National Park Plan approved over confiscated Palestinian lands in East Jerusalem
"The National Park plan is illegal and dangerous, as it will deepen Israel’s control over Palestinian lands in East Jerusalem"
On 10 September 2014, the Israeli National Council for Planning and Building (NCPB) issued its decision to approve the establishment of the "National Park - The Slopes of Mount Scopus" project. This project will annex nearly 700 dunams of lands belonging to the Palestinian villages of Al-'Issawiya and At-Tur in occupied East Jerusalem.
The decision cites some members’ claims that the plan achieves the principle of "preservation of the natural landscape", and furthers "cultural, religious and historical" principles. The Council's decision fully adopts the Israeli Jewish and Zionist narrative of the history of Jerusalem, pointing out that this area is the "place where Israelites entered the Promised Land" and the road that "King David took when he escaped from Jerusalem." According to the decision, it is also the place where Jeremiah, "one of the Hebrew prophets, came through when he arrived in Jerusalem," with reference to the biblical narrative.
The Council critiqued the local and national committees for approving the plan "without conducting the necessary checks on the impact of the plan on the Al-'Issawiya and At-Tur villages in terms of their future development." However, the Council did not consider this deficiency to be a sufficient problem to warrant the cancellation of the plan based on the objectors' requests. The Council only decided to return the plan to the national committee for planning and building to look into its borders, and into the question of whether or not the plan obstructs the needs of the two villages.

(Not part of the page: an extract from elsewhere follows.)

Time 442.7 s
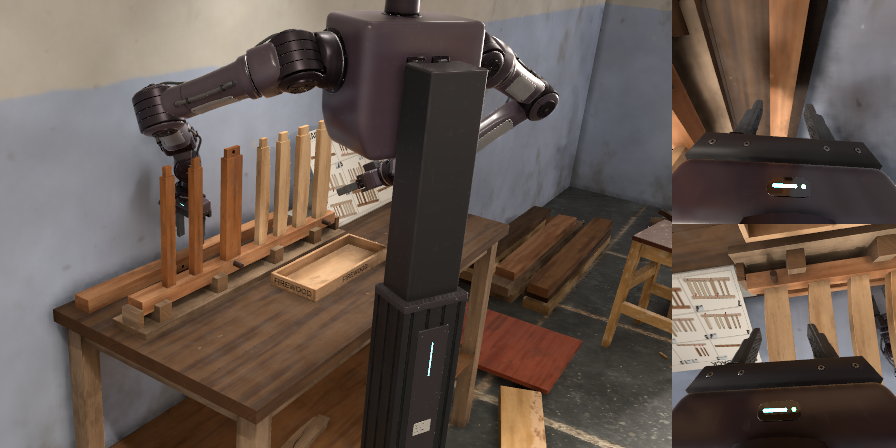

The Council’s decision to approve the plan and refer it back to the National Committee for some reconsiderations, if any, came after many appeals were submitted against the decision of the National Committee approving the plan. Adalah and the Arab Center for Alternative Planning, in coordination with the Civic Coalition for Palestinian Rights in Jerusalem, and other legal organizations submitted many appeals in the name of the organizations and the Al-'Issawiya development committee.
The council rejected the objectors' claims that the plan is "illegal because it is applied on occupied lands and therefore violates international humanitarian law. These international laws prevent significant changes from being made in the occupied territories unless there is a military need or if it is in the interest of the protected population, namely, families in East Jerusalem." The Council instead views East Jerusalem as an area in which Israeli law applies and where Israeli authorities have the right to implement land projects.
Adalah Attorney Suhad Bishara emphasized in the appeal that any amendments to the plan made by the planning and building committees would be "very marginal and will not change the colonial nature of the plan." Despite the danger in annexing lands and what may result by those acts, "more important is the principle issue, which is that Israel seeks to deepen its control and influence over East Jerusalem and change the character of the region and its Palestinian identity, and promote the settlements through geographic contiguity between the settlements."
The Civic Coalition condemned the NCPB’s decision to approve the plan to establish a "national park" on the lands of Al-'Issawiya and At-Tur. The Coalition considers the decision to be dangerous in that it reinforces the narrative and religious claims that aim to tighten control over the occupied city and "Judaize" its sites. This plan is only one in a series of Israeli policies whose overall aim is to forcefully displace Palestinian Jerusalemite families.